For the last two months I have had my foot in a cast. This post-surgical immobilization is needed for the healing of a torn tendon in my ankle. Every time I am out in public these days friends, acquaintances, and even strangers stop to ask me, “What happened?” or “How are you?” And I politely tell them and thank them for their concern.

Recently, I was in a situation that truly impressed on my heart just how important it is to stop and intentionally ask the people in my social milieu and workplace the simple question, “How are you?”

At a recent church function, a woman who is a longtime acquaintance came up to me and expressed her loving concern for my predicament as I hobbled along.  For the fifth time that night, I had to explain myself, and I was getting a little tired of my on-going narrative.  I gave her the 60-second version of my story.  Knowing she was a nurse, I mentioned how wonderful it is to have great people like her in healthcare to suffer with the likes of me! As I thanked her for loving concern, I wondered aloud with her, how many people in this room with us have hurts and burdens that we cannot see… and if anyone rushed up to them to ask how they are doing?
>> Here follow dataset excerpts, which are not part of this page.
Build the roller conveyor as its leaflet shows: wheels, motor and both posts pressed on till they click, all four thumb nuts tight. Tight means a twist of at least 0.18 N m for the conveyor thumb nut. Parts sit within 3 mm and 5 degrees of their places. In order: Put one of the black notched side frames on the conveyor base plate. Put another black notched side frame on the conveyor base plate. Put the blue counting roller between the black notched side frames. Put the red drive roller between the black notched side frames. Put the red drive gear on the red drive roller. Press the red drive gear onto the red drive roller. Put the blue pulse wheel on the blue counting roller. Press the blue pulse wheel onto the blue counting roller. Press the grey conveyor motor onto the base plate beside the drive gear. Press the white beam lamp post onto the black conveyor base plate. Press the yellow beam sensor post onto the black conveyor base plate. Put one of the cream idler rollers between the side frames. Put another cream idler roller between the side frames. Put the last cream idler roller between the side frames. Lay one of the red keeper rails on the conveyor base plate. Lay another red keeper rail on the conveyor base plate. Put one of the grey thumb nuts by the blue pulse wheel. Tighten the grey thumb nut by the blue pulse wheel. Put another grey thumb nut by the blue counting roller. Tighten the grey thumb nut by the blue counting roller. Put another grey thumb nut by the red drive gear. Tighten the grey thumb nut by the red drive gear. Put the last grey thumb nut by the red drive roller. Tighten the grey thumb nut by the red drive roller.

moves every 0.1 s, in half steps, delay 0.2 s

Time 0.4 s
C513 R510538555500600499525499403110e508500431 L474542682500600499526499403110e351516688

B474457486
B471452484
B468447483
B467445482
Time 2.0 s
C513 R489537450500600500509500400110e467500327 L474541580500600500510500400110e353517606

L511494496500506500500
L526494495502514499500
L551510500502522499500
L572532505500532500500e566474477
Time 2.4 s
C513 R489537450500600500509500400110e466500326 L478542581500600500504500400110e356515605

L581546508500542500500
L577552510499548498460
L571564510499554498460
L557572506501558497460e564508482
At that moment, my friend’s eyes grew wide. She dabbed at a tear as she pushed back her glasses. So I asked the obvious: how are you? And then I listened. We talked together for the rest of the night about a very painful family situation. I offered my own concern and support.

Look, I’m no saint, and I can’t say for sure, but I wonder if I did not give this person an opening to share, would she have had anyone else there that night that might have listened? Again, I don’t know. It was a buzzing church fellowship setting with lots of normal chitchat.

Still, I wonder if my cast provided a natural opening for her to come and talk with me? Again, I don’t know. But I do know that now this woman’s situation is the focus of my prayers and my ongoing concern.

Pausing to reflect, it occurs to me just how often I am as dense as an iceberg; I fail to stop and ask this very simple question…  how are you? I need to do that more, and, more importantly, I must pause to wait for the response.

I’ve found this sage advice to be helpful:

Human being are very much like icebergs -- we only see a small portion of them, and nothing of the hidden currents which drag them this way and that.

I fancy we would not sit and judge our neighbor so frequently as we do, did we but ponder well over the small amount of data we possess.  We perceive only the external act, but nothing of the motive activating it.

--- Fr. David McAstocker, SJ

Finally, over the years, I have found that there is one more leading question that never fails to get a response:  Is there anything you would like me to pray for? (Try it yourself and see what happens. And then, of course, we must follow through on what we hear.)

At the moment, I have a visible disability and a situation that people notice right away. That won’t always be the case.

Still, I’m praying for the grace to be more sensitive toward others, and less in a rush. I hope to remember that sometimes the worst hurts and pains are the ones we cannot see.